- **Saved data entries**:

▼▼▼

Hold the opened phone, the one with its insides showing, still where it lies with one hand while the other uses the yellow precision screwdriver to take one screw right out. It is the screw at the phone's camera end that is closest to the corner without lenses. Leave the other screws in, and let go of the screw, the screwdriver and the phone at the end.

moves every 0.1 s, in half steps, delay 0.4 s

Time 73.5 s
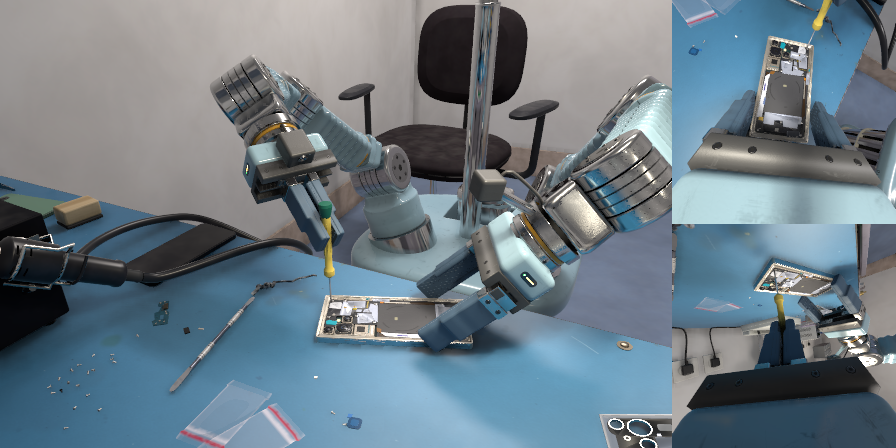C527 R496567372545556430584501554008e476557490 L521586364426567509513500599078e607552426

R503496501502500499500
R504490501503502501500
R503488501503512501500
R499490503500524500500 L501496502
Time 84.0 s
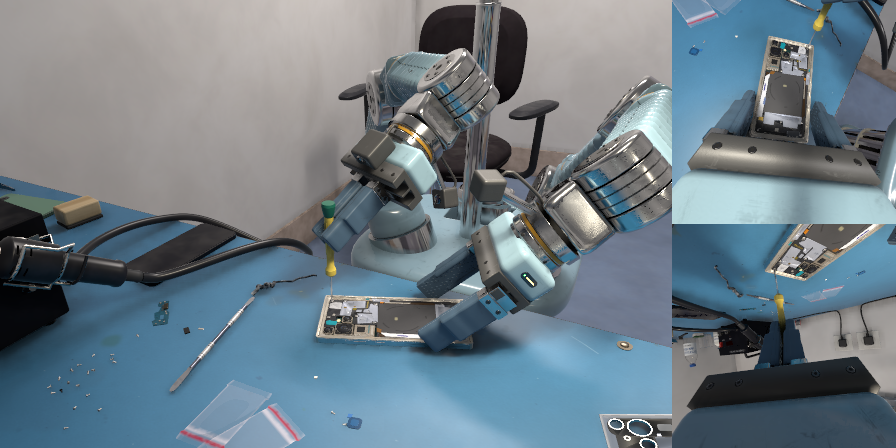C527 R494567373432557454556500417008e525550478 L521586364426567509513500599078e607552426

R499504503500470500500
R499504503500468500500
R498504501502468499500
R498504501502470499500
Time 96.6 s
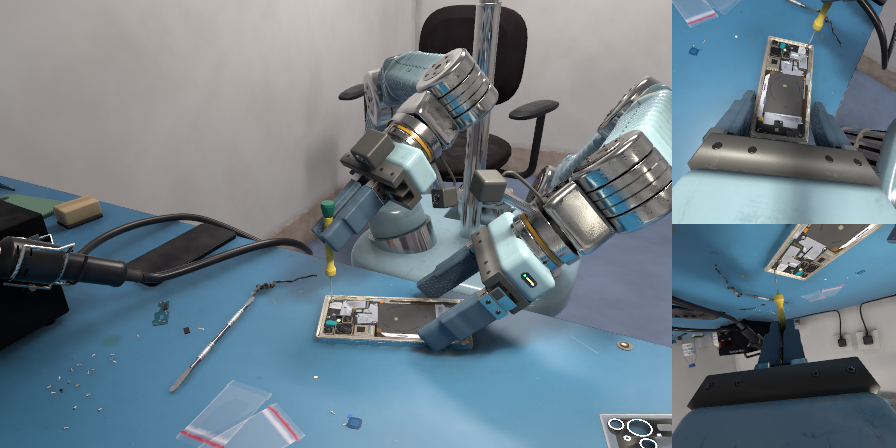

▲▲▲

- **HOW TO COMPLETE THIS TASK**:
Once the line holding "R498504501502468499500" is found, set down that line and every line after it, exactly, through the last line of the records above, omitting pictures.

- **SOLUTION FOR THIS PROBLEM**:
R498504501502468499500
R498504501502470499500
Time 96.6 s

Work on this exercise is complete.